Jampidum Ultimatum Jajarannya Bermain Perkara, Pedoman Restoratif Justice dan Narkoba Jadi Pegangan

- 5 September 2021, 15:12 WIB
Jampidum Kejagung Fadil Zumhana melaunching aplikasi CMS Publik buat pencari keadilan
Jampidum Kejagung Fadil Zumhana melaunching aplikasi CMS Publik buat pencari keadilan /Foto: Puspenkum Kejagung/

BERITA SUBANG - Jaksa Agung Muda Pidana Umum Fadil Zumhana tak akan ragu untuk menindak jajarannya apabila diketahui bermain-main dalam penanganan tindak pidana, karennya diharapkan untuk tetap optimal, konsisten, dan tidak surut dalam mewujudkan proses penegakan hukum yang berhati nurani dan berkeadilan sebagaimana yang diharapkan oleh masyarakat.

"Saya tidak akan ragu untuk menindak tegas apabila diantara saudara sekalian ada yang mencoba-coba bermain dalam penanganan perkara," tegas Fadil pada ketika memberikan pengarahan pada Rapat Kerja Teknis (Rakernis 2021) Bidang Tindak Pidana Umum (Pidum) secara virtual yang telah digelar sejak Rabu-Kamis, 1-2 September 2021.

Untuk tidak melenceng dalam penanganan perkara Pidum, pihaknya telah menyusun kebijakan teknis, yang diantaranya mengenai tuntutan perkara tindak pidana umum sebagaimana diatur dalam Pedoman Nomor 3 Tahun 2019 tentang Tuntutan Pidana Perkara Tindak Pidana Umum.

Kemudian diterbitkan Surat Jampidum Nomor : B-501/E/EJP/03/2021 tanggal 2 Maret 2021 hal Perkara TPPU Narkotika dijadikan sebagai Perkara Penting, sehingga untuk penuntutannya diajukan ke Jampidum.

"Penanganan perkara tindak pidana narkotika sebagaimana diatur dalam Pedoman Nomor 11 Tahun 2021 tentang Penanganan Perkara Tindak Pidana Narkotika dan/atau Tindak Pidana Prekursor Narkotika," tuturnya.

Baca Juga: Setia Untung Puji Rakernis 2021 Pidum Luncurkan CMS Public, Jaksa Agung: Bentuk Transparansi Kejaksaan

Dijelaskan dia, perkara tindak pidana narkotika dan/atau tindak pidana prekursor narkotika sebagaimana diatur dalam UU Nomor 35 Tahun 2009 tentang Narkotika mempunyai karakteristik khusus, baik dari kualifikasi tindak pidana maupun hukum acaranya.

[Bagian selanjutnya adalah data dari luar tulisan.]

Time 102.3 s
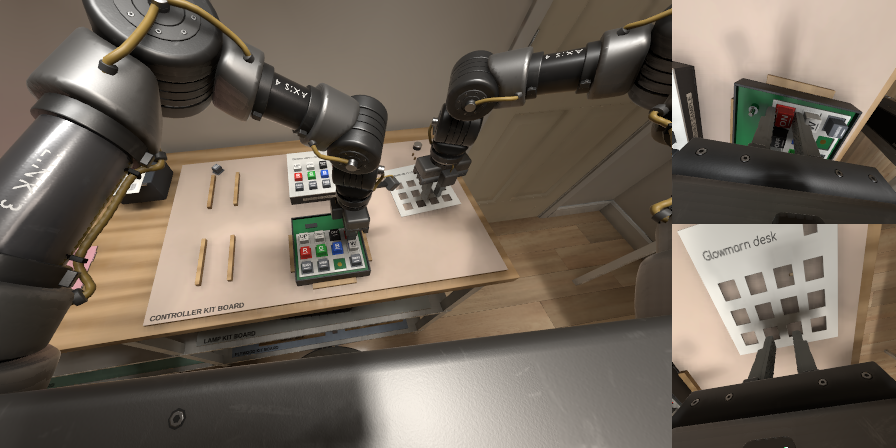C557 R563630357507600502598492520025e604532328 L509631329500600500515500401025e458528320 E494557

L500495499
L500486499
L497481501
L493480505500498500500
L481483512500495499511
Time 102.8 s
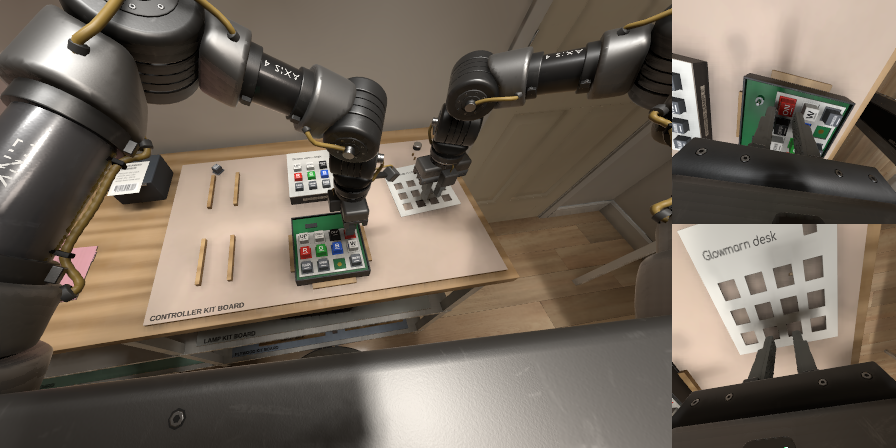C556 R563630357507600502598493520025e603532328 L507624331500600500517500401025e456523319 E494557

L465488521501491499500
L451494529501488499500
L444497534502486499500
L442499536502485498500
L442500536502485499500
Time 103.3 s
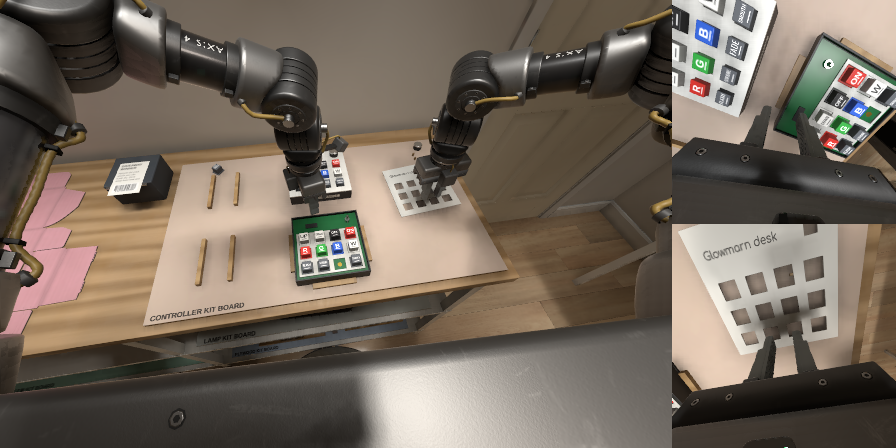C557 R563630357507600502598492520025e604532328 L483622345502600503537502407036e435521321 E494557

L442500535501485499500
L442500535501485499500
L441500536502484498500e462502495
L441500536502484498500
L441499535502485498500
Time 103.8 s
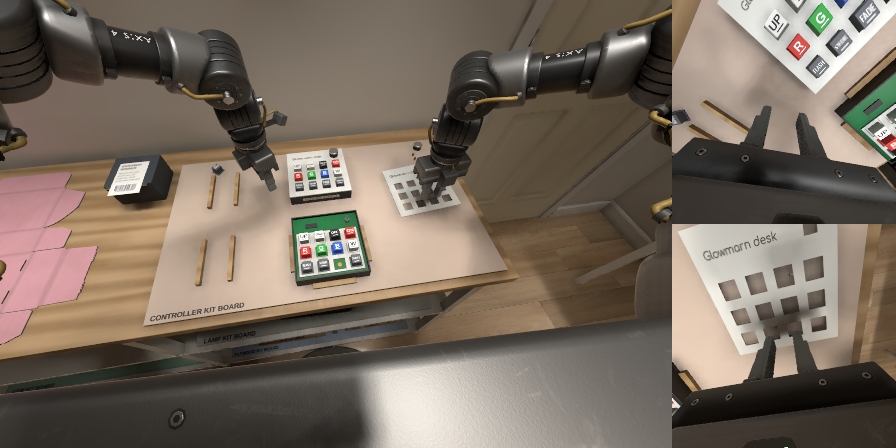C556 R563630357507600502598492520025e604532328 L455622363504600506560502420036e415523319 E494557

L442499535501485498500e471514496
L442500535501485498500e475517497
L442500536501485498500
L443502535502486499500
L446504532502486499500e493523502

"Dalam penanganan perkaranya diperlukan kecakapan dan profesionalitas dari aparat penegak hukum, khususnya jaksa dalam menjalankan fungsinya sebagai dominus litis dan sebagai Penuntut Umum dalam membuktikan tindak pidana dan kesalahan terdakwa, serta mengajukan tuntutan pidana," ungkapnya.

Dia mengimbau kepada jajaran jaksa Pidum, bahwa tuntutan pidana perkara tindak pidana narkotika disusun dengan pendekatan khusus, dengan mempertimbangkan kualifikasi tindak pidana, kualifikasi dan peran terdakwa, jenis dan berat barang bukti, dan keadaan-keadaan yang bersifat kasuistis secara komprehensif dan proporsional.

"Dengan pendekatan semacam ini diharapkan tuntutan pidana perkara tindak pidana narkotika dapat memenuhi prinsip keadilan, kepastian hukum, dan kemanfaatan. Untuk mewujudkan kebijakan dimaksud, perlu menetapkan Pedoman tentang Penanganan Perkara Tindak Pidana Narkotika dan/atau Tindak Pidana Prekursor Narkotika," ujarnya.

Baca Juga: Link cms-publik.kejaksaan.go.id Bagi Pencari Keadilan, Kejagung Resmi Launching Aplikasi CMS Public

Dijelaskan dia, pedoman ini perlu dipahami dan diimplementasikan Penuntut Umum dalam melakukan tuntutan pidana, dengan harapan mampu mengakomodir tujuan hukum dan pertimbangan dimaksud dengan tetap menyesuaikan perkembangan hukum dan masyarakat oleh karenanya pembaruan substansi hukum dengan mengganti pedoman tuntutan pidana perkara tindak Pidum yang ada menjadi suatu kebutuhan.

"Pedoman ini dimaksudkan sebagai acuan atau pedoman dalam mengajukan tuntutan pidana, dan bertujuan untuk menjamin kemandirian dan kebebasan yang bertanggung jawab dari penuntut umum dalam mengajukan tuntutan pidana, menyederhanakan mekanisme pengajuan tuntutan pidana dan menghindari disparitas tuntutan pidana," papar dia.

Terkait lainnya Fadil Zumhana juga menegaskan bahwa penyelesaian perkara dengan pendekatan keadilan restroratif sebagaimana diatur dalam Peraturan Kejaksaan Nomor 15 Tahun 2020 tentang Penghentian Penuntutan Berdasarkan Keadilan Restoratif atau restoratif justice.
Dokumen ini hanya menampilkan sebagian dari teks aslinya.